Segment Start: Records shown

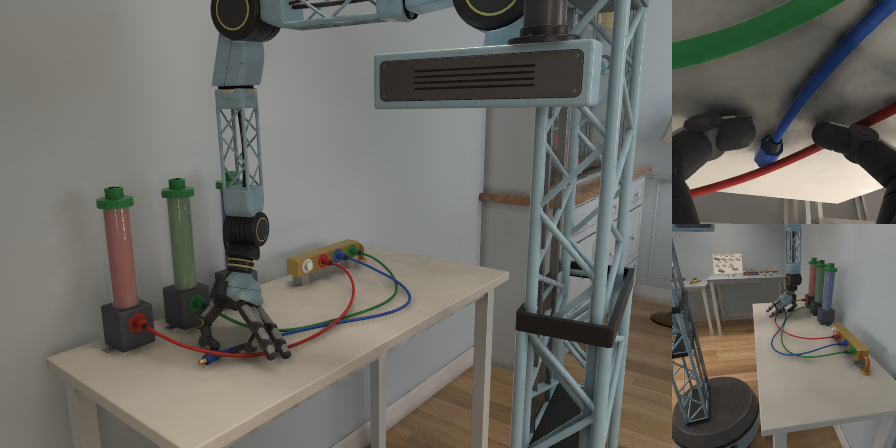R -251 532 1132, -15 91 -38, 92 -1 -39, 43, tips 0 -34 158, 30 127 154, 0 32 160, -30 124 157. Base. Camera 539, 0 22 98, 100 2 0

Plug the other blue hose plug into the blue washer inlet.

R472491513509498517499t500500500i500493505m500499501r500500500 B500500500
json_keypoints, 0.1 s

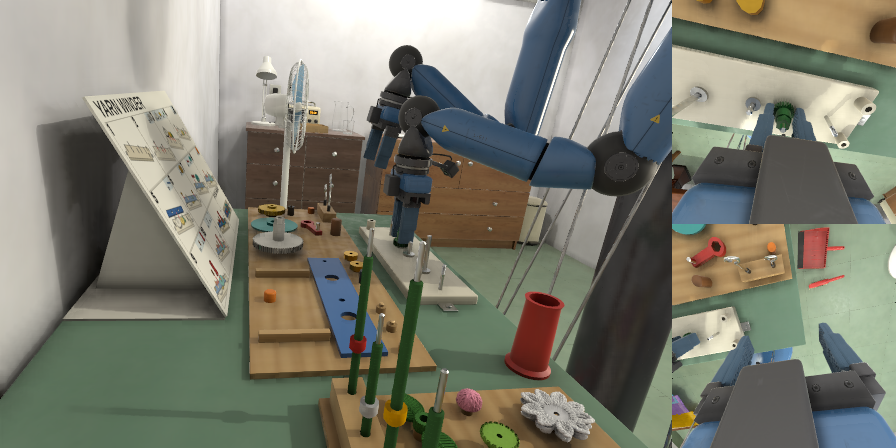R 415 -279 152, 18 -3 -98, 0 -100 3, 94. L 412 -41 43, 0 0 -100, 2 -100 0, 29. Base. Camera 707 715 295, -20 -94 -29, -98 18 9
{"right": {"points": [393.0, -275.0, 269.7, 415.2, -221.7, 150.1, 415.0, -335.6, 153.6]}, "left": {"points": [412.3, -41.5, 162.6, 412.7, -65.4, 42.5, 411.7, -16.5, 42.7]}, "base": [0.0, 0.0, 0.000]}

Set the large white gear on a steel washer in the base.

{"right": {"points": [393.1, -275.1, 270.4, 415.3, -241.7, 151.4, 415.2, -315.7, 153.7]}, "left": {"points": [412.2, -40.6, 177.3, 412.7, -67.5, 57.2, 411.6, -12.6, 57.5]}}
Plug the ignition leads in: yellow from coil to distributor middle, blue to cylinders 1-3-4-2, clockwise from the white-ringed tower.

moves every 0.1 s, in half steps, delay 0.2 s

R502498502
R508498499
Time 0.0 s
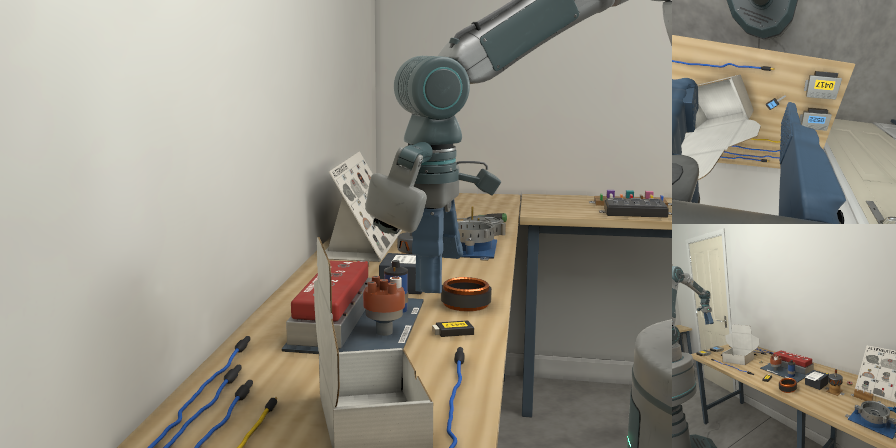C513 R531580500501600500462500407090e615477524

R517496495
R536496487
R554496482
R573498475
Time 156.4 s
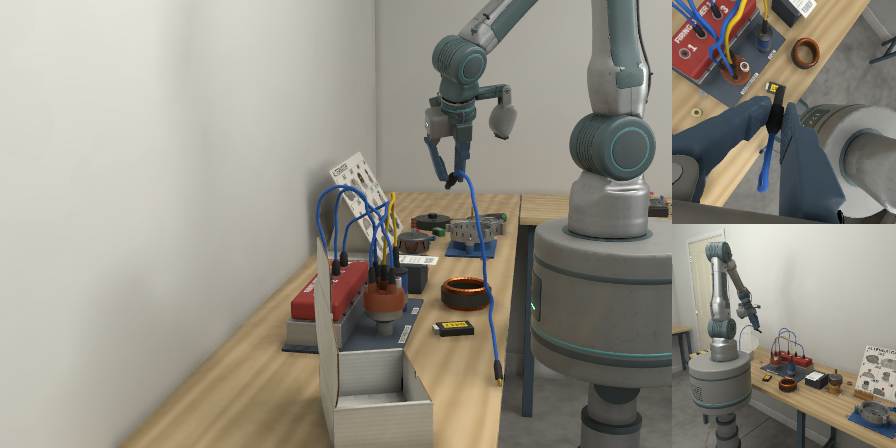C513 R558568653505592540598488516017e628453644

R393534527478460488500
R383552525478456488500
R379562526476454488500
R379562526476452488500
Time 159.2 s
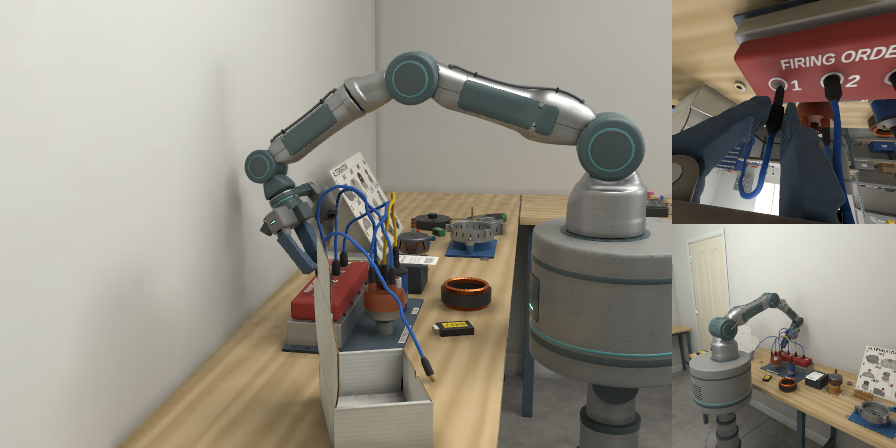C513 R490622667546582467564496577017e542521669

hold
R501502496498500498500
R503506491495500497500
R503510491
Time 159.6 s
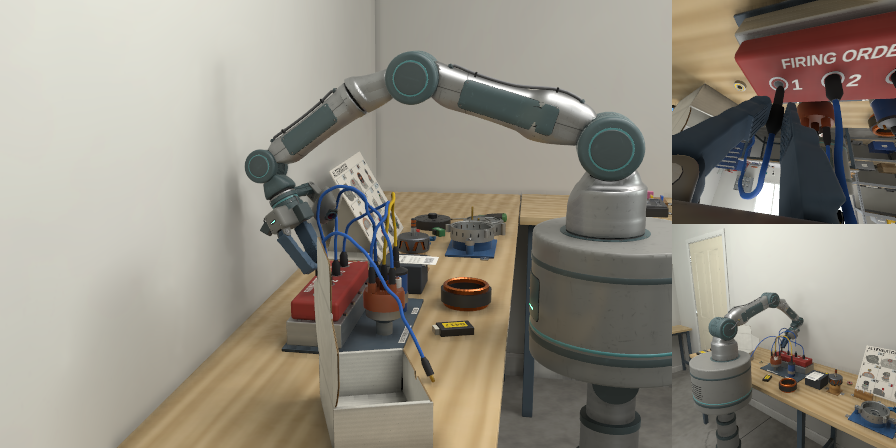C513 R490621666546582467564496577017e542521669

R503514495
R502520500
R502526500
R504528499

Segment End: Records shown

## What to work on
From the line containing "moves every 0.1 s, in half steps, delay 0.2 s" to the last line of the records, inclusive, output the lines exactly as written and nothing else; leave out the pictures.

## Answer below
moves every 0.1 s, in half steps, delay 0.2 s

R502498502
R508498499
Time 0.0 s
C513 R531580500501600500462500407090e615477524

R517496495
R536496487
R554496482
R573498475
Time 156.4 s
C513 R558568653505592540598488516017e628453644

R393534527478460488500
R383552525478456488500
R379562526476454488500
R379562526476452488500
Time 159.2 s
C513 R490622667546582467564496577017e542521669

hold
R501502496498500498500
R503506491495500497500
R503510491
Time 159.6 s
C513 R490621666546582467564496577017e542521669

R503514495
R502520500
R502526500
R504528499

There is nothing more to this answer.